Connor Ball, the 23-year-old bassist of the British pop band the Vamps, was in the shower when he realized something was up. The song he was listening to on Spotify, by the American singer Lauv, had suddenly stopped.
“That’s a shame,” Mr. Ball remembered thinking. (He couldn’t start it again; he was still showering.) Then another song started playing. The music was odd, like nothing he would choose to play for himself.
“It was atmospheric, almost like massage music,” he said.
He soon realized that he had been hacked. The music was playing on Google Chrome, a web browser that Mr. Ball does not use. Weeks later, he has not yet changed his password, he said, because of “laziness.” So he has continued to endure his hackers’ strange taste.
Asked how he pictured the person choosing the songs, he said, “I’m imagining a 70-year-old bald man in a rocking chair.”
Accounts get compromised. It’s the way of things. (For the record, here’s what Spotify suggests victims of hacking should do. The company said in a statement that it takes “all fraudulent activity on our service extremely seriously” and recommended that its users protect themselves by refraining from using the same user names and passwords across various accounts.) These digital incursions can be unsettling (when not outright upsetting), but they’re often impersonal. Usually, one doesn’t think about one’s hacker too often.
That seems to be less true when it comes to music. When a Spotify account gets hacked, the hackee is able to see the music the hacker has chosen (either on the hacker’s device, or sometimes, presumably by accident, on the hackee’s). A portrait of the hacker often emerges.
“I assumed it was like some sad teenager going through a breakup, listening to bad music,” said Charlene Coughlin of her hacker.
Ms. Coughlin, 36 and an advertising executive in Cleveland, was hacked on Saturday. She was in the car listening to either Christmas music or Taylor Swift (she couldn’t recall which), when there was an interruption. When she got home, she looked on her laptop and found her hacker was listening to a playlist of “sad trap music” on a device named Sophia’s iPhone.
Despite the imagined breakup, Ms. Coughlin did not feel sorry for this alleged Sophia. “I was mostly a little irritated that someone had broken into my account,” she said.
While Ms. Coughlin turned to Spotify and Mr. Ball to apathy, other victims of hacking have come up with ingenious ways to drive their hackers out.

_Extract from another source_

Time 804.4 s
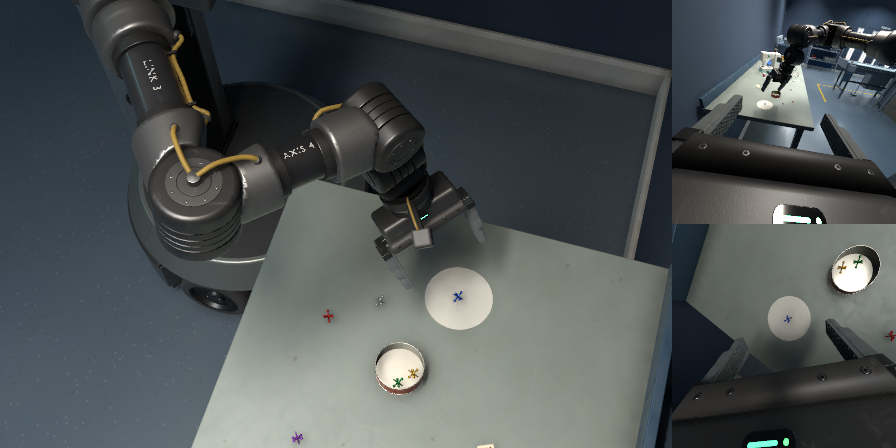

Margaret Harris, a 23-year-old Toronto resident, realized she had been hacked over the summer when she found a playlist of EDM with song titles in what looked like Cyrillic characters.
She deleted the playlist, but every couple of days it would come back. And her hacker — whom she imagined as “some Russian guy in his car,” though he listened through a web browser and nothing explicitly indicated that he was a man — got more aggressive.
The two of them started fighting over the account as if they were grappling for sole authority over the remote control.
“We were actively having this Spotify battle,” she said. “His music would start. I would just keep hitting pause and playing mine.”
After seeing that the hacker was playing music from Firefox, she had a eureka moment. Ms. Harris is a metal fan and she wracked her brain for a particularly intense song. She settled on “Bleed,” by the Swedish metal band Meshuggah. (Opening lyrics: “Beams of fire sweep through my head / Thrusts of pain increasingly engaged.”)
“I would skip to the middle of the song where it’s most hard-core, and I would crank my Spotify and play it through his computer,” she said. She did this several times.
Though the hacker fought back at first, eventually the interruptions ceased, she said. She had driven the intruder out. “Which is great,” she said.
Some hacks do not seem altogether human. Anneke Schuurman, a high schooler who lives on Vancouver Island in Canada, likes to listen to soft indie music as she falls asleep. (Like Mr. Ball, she enjoys Lauv.)
“Over the night it changes what it’s playing,” she said. “I wake up in the morning and it’ll be some weird genre I don’t listen to.”
She suspects that a bot is responsible for the “relaxing music” playlists that started to flood her library.
“Obviously people can listen to relaxing music, but it was too often. Like that was the only thing that they’re listening to,” she said.
A similar idea occurred to Chris Pantin, a 19-year-old sociology student in California, when he was hacked in March. His hacker played an album by the Los Angeles rapper YG on repeat. (The first time it happened, the music started playing out of his laptop in the middle of a chemistry class.)
“It almost makes me feel like there’s some weird hack to try to get streams,” Mr. Pantin said.
Recently, he has been hacked again. This hacker he imagines to be a human — “probably a skinny white boy who’s short,” he said. The hacker likes what appears to Mr. Pantin to be Eastern European club music, music the student thinks is actually pretty decent. And what’s more, this hacker has shown some social grace, unlike the previous one.
“They would be trying to listen to music while I was listening to music so they cut me off. Always with the YG album,” Mr. Pantin said. “Whoever’s doing it now just stops listening to the music when I start playing mine. So I’ve just let it happen because it’s not bothering me as much.”